A Trump-backed tax holiday on auto loan interest payments could save middle-class Americans several hundred dollars apiece on new U.S.-built vehicle purchases through 2028, according to industry experts.

The break comes via a provision in the Republicans’ One Big Beautiful Bill Act, a massive tax cut and spending package signed into law by President Donald Trump on July 4.

“Auto buyers got an above-the-line tax deduction. That’s a rare beast in the zoo of tax policies,” economist Patrick Anderson said. He also called it a “sharp U-turn in auto tax policy” from the Biden era, which featured electric vehicle credits used by more affluent customers.

There are strings attached to the provision, so not all customers and not all vehicles will qualify. But automakers and analysts alike have cheered the policy change as one that will benefit the working class and nudge buyers toward built-in-America vehicles.

“For the subset of taxpayers that are employed, earn between $50,000 and $100,000 in salary, and are ready to buy a new car, this could reduce their cost by between $300 and $900 per year, and for heavy borrowers, over $1,000 per year,” Anderson’s firm, the Lansing, Michigan-based Anderson Economic Group, wrote in an analysis of the new policy.

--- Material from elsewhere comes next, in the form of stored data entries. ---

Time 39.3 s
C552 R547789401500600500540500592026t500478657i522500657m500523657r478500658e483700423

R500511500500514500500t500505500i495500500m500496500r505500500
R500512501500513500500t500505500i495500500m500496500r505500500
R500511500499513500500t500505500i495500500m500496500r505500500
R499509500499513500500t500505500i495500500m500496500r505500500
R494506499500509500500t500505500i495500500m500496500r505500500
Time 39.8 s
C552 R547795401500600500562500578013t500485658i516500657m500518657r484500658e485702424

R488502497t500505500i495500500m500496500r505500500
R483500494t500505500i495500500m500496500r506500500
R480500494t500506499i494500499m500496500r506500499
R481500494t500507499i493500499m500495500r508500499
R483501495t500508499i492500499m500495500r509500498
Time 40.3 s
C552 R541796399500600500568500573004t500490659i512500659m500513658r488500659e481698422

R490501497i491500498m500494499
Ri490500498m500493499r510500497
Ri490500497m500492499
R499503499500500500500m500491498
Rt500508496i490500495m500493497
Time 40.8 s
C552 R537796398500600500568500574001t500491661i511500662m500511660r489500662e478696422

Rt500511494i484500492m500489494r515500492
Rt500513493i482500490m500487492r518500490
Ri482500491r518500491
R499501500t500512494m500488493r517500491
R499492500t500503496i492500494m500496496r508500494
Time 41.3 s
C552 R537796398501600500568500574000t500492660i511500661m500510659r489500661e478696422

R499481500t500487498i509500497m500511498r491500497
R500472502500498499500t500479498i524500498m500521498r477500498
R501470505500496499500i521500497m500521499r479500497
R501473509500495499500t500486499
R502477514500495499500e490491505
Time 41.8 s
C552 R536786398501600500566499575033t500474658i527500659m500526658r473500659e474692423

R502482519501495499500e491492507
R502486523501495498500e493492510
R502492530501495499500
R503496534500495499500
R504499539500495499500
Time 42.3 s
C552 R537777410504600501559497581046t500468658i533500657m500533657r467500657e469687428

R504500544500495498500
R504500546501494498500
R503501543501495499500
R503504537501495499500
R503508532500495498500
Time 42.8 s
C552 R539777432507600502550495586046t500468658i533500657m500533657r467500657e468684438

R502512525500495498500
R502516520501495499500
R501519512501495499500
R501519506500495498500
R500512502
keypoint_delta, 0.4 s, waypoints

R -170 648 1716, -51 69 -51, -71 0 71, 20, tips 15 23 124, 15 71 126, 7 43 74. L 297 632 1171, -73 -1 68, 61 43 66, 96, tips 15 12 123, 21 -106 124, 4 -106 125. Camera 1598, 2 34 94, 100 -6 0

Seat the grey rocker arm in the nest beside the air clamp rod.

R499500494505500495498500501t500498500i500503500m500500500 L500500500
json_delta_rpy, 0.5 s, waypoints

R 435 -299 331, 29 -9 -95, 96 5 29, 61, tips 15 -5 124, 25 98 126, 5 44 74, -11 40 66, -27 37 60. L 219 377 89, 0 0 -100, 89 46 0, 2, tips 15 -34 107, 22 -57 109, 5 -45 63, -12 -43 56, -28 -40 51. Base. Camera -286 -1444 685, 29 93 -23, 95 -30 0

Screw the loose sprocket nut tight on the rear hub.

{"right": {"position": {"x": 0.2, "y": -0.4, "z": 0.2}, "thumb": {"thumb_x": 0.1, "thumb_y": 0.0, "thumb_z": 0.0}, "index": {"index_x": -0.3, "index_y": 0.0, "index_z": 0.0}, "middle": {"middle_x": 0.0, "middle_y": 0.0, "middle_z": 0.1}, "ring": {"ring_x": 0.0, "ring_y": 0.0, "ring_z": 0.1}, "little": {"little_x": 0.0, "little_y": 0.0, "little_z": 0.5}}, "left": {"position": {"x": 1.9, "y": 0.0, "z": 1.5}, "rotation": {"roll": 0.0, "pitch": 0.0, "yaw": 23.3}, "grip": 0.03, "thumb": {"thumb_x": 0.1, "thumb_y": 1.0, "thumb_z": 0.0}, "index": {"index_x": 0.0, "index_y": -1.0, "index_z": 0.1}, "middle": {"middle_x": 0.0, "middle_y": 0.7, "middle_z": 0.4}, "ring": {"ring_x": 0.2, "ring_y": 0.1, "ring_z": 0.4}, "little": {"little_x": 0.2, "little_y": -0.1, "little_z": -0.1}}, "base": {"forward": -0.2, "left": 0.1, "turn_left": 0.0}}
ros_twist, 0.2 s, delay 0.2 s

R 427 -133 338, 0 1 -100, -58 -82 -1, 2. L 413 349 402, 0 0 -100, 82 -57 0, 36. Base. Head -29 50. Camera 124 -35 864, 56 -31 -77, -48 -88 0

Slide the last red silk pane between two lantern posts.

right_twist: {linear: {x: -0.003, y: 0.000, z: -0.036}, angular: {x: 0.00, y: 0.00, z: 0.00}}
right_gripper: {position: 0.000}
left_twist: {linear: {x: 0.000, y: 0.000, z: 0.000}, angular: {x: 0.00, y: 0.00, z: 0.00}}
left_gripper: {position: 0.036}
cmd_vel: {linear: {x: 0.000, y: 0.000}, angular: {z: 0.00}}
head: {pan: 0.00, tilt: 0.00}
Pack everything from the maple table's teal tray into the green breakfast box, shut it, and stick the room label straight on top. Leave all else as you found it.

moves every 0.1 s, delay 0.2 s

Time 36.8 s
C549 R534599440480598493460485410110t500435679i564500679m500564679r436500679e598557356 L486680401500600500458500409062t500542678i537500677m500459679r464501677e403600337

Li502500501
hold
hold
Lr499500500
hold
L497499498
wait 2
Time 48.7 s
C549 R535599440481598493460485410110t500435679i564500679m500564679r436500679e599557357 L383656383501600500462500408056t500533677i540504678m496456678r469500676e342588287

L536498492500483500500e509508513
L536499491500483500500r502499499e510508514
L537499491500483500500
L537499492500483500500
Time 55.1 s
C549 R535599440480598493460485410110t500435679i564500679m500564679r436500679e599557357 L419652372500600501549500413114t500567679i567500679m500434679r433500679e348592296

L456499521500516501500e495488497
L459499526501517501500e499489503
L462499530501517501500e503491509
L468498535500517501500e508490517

A separate analysis by automotive and industrial consultancy AlixPartners estimated similar benefits of up to $800 in each of the first and second years of auto loans when interest payments are highest, with total savings of approximately $3,000 over the full term of a given loan. The analysis also suggested that about 1.8 million borrowers per year could benefit.

“While the auto-loan interest deduction for domestically produced vehicles would of course benefit consumers directly, this measure could help out automakers and dealers as well — if it nudges affordability upward and helps sustain demand. The proof, as always tough, will be in the final pudding,” said Akshay Baliga, a director in the automotive and industrial practice at AlixPartners.

Trump promised the auto loan tax break on the campaign trail last year, including during a speech to the Detroit Economic Club in October. At the time, he said the tax policy would help both automakers and consumers dealing with high prices across an industry that was “going out of business.”

Since then, Michigan U.S. Rep. Bill Huizenga, a Republican, has been a champion of the policy in Congress. He introduced a bill on the topic in May titled the “Made in America Motors Act,” which was later folded into the Republicans’ broader budget package.

“Thanks to the No Tax on Auto Loan Interest included in the One Big Beautiful Bill, millions of Americans will find it more affordable to finance the purchase of a new car, minivan, truck, or SUV that is assembled in the United States,” Huizenga said in an emailed statement.

He added: “By reducing the federal tax burden by up to $10,000, this provision provides substantial relief to hardworking Americans, not just here in Michigan but across the nation, who have suffered from years of Bidenflation. Importantly, this provision will also spur on Michigan’s automotive sector and strengthen the good-paying jobs it supports across our state.”

The White House has given the auto loan tax break top billing in promoting the legislative package, touting it in social media posts alongside wider-reaching “no tax on tips” and “no tax on overtime” policies.

The average MSRP of a new vehicle in June was $51,124, according to Kelley Blue Book. That is the second-highest on record behind December 2024 ($51,990).

Policy basics

The provision applies “above the line,” meaning that eligible tax filers will be able to take advantage of the break, even if they claim the widely used standard deduction on their annual federal submission.

Individuals earning less than $100,000 in modified adjusted gross income and couples earning less than $200,000 can get the full benefit of the tax break, but it gradually phases out for higher-income filers.

Anderson advised potential buyers to confirm their MAGI before making a purchase, since it tends to be higher than the more commonly known AGI. The Internal Revenue Service explains the difference on its website. The economist also advised buyers to double-check with dealers on where vehicles were assembled, since manufacturers often have different assembly locations for different trims of the same model.